Plastic blends represent the largest fraction of plastic materials that occurs in the recycling of plastics from waste packaging. These mixed plastics consist mainly of polyolefines, i.e. polyethylene and polypropylene. For material recycling purposes, the fraction can be processed via dissolution. Recycling via dissolution is in fact a process that results in recycled material with properties superior to those obtained with the usual melting procedure [1].

To produce material of high quality with reproducible material properties, it will however be necessary to develop new methods that can separate the polyolefinic material into its individual components, i.e. into low-density (LDPE) and high-density polyethylene (HDPE), and polypropylene (PP) [2].

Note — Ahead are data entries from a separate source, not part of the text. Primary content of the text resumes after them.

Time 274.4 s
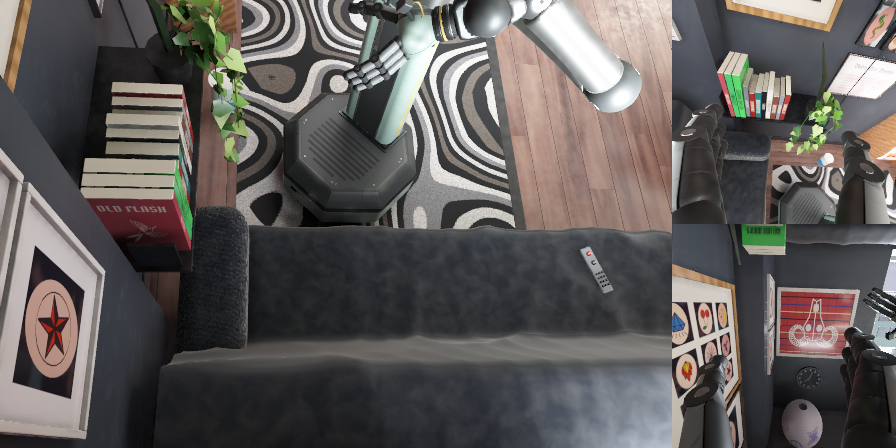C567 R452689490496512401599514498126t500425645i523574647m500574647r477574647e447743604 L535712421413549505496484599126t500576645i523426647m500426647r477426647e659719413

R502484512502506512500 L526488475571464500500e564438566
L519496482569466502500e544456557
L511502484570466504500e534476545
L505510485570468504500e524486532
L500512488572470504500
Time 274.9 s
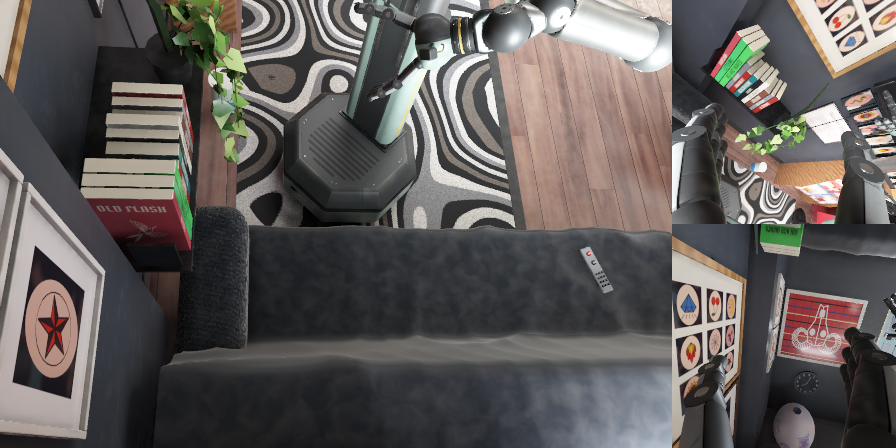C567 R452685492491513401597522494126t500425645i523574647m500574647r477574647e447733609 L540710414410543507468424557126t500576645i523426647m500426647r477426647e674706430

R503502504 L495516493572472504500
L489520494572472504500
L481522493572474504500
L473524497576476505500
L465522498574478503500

The composition of the recycled plastic is of course a measure of the efficiency of the separation. We have therefore developed a method to determine the composition of polyolefinic samples. The method uses DSC measurements and is particularly interesting in that it not only distinguishes between polyethylene and polypropylene, but also between high- and low-density polyethylene.

The basic principle of the method is to describe the melting enthalpies (measured in the melting curve) of a polyolefinic sample by the mass fractions (which follow from the sample composition) and the standard melting enthalpies of the components involved.

The melting curve of a mixture cannot however be described exactly by the sum of the pure melting curves. Correction factors have to be introduced. Theses are determined iteratively from the measurement results of a series of polyolefinic samples of known composition.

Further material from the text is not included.